Latihan Pull-up Perkuat Tubuh Bagian Atas dan Koordinasi Fungsional

Latihan Pull-up Perkuat Tubuh Bagian Atas dan Koordinasi Fungsional
Foto: Ilustrasi Latihan Pull-up Perkuat Tubuh Bagian Atas dan Koordinasi Fungsional.

Latihan pull-up menjadi metode efektif untuk membangun kekuatan otot tubuh bagian atas sekaligus meningkatkan koordinasi dan kontrol tubuh secara menyeluruh. Gerakan menantang ini dilakukan dengan menarik beban tubuh sendiri hingga posisi dagu melewati bar secara perlahan, sebagaimana dilansir dari Lifestyle pada Senin (11/5/2026).

Personal trainer Emily Schofield menjelaskan bahwa penguasaan gerakan ini menjadi target utama bagi banyak individu yang berlatih di pusat kebugaran. Keberhasilan melakukan satu repetisi sempurna dianggap sebagai indikator kekuatan fisik yang signifikan.

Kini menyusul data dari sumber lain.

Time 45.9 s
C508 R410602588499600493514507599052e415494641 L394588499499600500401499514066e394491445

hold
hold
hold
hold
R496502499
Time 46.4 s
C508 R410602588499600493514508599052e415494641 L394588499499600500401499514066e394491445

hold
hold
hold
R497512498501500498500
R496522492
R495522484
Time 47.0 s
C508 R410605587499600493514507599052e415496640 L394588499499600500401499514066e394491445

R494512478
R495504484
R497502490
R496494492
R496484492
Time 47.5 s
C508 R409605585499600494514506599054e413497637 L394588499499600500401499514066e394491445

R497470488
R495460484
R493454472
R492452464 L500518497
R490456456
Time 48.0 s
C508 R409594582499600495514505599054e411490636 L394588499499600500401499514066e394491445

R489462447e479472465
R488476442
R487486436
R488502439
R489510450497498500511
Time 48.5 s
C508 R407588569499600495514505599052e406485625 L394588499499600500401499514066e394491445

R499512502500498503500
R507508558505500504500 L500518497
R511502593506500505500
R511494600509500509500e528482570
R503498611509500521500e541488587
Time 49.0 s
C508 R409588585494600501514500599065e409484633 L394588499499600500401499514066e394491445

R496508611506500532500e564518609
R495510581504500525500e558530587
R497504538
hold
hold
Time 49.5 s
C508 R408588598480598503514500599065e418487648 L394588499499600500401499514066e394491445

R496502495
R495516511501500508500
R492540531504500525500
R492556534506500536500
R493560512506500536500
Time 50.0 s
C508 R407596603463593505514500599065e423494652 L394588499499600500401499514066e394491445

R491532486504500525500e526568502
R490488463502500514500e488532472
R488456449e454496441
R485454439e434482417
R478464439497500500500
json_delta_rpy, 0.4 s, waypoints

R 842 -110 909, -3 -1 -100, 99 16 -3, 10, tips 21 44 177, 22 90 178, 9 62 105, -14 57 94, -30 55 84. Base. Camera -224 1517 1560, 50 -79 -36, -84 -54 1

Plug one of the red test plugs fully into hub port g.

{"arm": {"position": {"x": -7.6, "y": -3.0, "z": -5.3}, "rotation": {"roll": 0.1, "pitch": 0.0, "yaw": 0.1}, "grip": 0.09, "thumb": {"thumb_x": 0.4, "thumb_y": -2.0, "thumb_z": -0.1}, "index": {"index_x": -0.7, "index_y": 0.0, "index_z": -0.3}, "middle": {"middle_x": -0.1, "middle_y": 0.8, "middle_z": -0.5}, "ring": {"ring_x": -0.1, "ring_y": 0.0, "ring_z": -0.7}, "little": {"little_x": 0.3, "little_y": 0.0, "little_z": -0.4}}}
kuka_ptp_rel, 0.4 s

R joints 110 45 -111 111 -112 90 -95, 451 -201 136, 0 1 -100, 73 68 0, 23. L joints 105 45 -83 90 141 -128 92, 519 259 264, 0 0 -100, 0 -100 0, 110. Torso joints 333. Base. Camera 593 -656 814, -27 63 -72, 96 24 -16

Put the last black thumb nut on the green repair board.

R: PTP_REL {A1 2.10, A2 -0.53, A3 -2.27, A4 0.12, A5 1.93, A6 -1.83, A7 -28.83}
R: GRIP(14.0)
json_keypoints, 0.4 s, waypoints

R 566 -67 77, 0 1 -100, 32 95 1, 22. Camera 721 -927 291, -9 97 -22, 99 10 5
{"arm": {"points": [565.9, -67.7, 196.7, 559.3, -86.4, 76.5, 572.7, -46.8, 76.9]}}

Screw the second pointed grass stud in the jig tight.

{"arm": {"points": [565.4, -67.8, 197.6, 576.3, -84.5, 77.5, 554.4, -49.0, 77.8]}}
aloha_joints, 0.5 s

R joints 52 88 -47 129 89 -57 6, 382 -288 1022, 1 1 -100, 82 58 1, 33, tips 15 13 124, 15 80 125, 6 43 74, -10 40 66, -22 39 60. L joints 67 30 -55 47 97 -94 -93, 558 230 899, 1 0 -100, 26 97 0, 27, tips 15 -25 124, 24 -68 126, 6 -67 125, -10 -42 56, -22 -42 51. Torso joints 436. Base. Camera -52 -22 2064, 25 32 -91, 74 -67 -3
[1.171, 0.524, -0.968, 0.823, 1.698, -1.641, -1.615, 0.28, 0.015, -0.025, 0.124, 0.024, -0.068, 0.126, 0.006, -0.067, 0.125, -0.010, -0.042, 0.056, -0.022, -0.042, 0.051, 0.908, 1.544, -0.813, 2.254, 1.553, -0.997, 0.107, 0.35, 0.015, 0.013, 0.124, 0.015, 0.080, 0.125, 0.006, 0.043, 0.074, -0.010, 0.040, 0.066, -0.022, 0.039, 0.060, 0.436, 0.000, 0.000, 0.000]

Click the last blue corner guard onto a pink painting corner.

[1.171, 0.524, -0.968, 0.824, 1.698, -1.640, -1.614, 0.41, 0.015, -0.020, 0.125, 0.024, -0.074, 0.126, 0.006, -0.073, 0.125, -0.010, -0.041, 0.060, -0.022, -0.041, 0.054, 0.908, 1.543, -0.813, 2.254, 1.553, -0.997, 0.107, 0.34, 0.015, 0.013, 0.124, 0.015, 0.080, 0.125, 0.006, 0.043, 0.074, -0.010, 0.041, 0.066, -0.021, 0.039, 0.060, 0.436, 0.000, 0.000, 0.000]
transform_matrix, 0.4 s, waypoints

"Mampu melakukan satu pull-up penuh dengan benar adalah salah satu pencapaian paling memuaskan di gym karena benar-benar menunjukkan kekuatan, koordinasi, dan kontrol tubuh," ujar Schofield.

Teknik yang tepat sangat ditekankan guna mendapatkan hasil maksimal dan menghindari risiko cedera. Schofield mengingatkan agar pelaku olahraga tidak menggunakan momentum ayunan kaki saat melakukan tarikan.

"Gerakannya harus dilakukan secara perlahan dan terkontrol," katanya.

Pakar kebugaran lain, Mathew Forzaglia, menyebutkan bahwa manfaat utama latihan ini terletak pada penguatan otot punggung dan stabilitas inti (core). Selain itu, aktivitas ini secara konsisten dapat meningkatkan kekuatan genggaman tangan pelaku olahraga.

Data dari Cleveland Clinic menunjukkan bahwa otot latissimus dorsi dan trapezius merupakan penggerak utama dalam latihan ini. Selain punggung, otot bahu, lengan, bisep, trisep, hingga otot perut turut terlibat aktif selama proses pengangkatan beban tubuh.

Fungsi pull-up juga melampaui aspek estetika karena berdampak pada kemampuan gerak fungsional dalam aktivitas sehari-hari. Schofield menyatakan latihan ini memperbaiki postur dan keseimbangan otot secara integral.

"Mampu melakukan satu pull-up penuh dengan benar adalah salah satu pencapaian paling memuaskan di gym karena benar-benar menunjukkan kekuatan, koordinasi, dan kontrol tubuh," ujar Schofield.

Schofield menegaskan bahwa usia dan jenis kelamin bukan merupakan batasan mutlak untuk menguasai teknik ini. Ia memberikan contoh nyata melalui kemajuan yang dicapai oleh klien lansia dalam program latihannya.

"Saya punya klien berusia 70-an tahun yang mampu melakukan delapan pull-up penuh dengan kekuatan dan kontrol yang bahkan lebih baik dibanding orang yang usianya jauh lebih muda," ujar Schofield.

Bagi pemula, disarankan untuk tidak langsung mencoba pull-up penuh tanpa persiapan kekuatan dasar. Latihan pendukung seperti lat pulldown, dumbbell row, dan gerakan menggantung statis di bar sangat direkomendasikan untuk membangun memori otot.

"Semua latihan itu membantu tubuh mempelajari koordinasi gerakan pull-up," katanya.

Proses adaptasi tubuh terhadap latihan ini bersifat individual dan tidak bisa dipaksakan dalam waktu singkat. Schofield menyoroti pentingnya persistensi ketika menghadapi kesulitan di tengah proses belajar.

"Karena pull-up terasa sulit, banyak orang justru menghindarinya saat mulai kesulitan. Padahal, di situlah mereka seharusnya lebih sering berlatih," ujar Schofield.

Upaya konsisten menjadi faktor penentu utama keberhasilan dalam menguasai gerakan ini.

"Kuncinya adalah terus berlatih secara konsisten," katanya.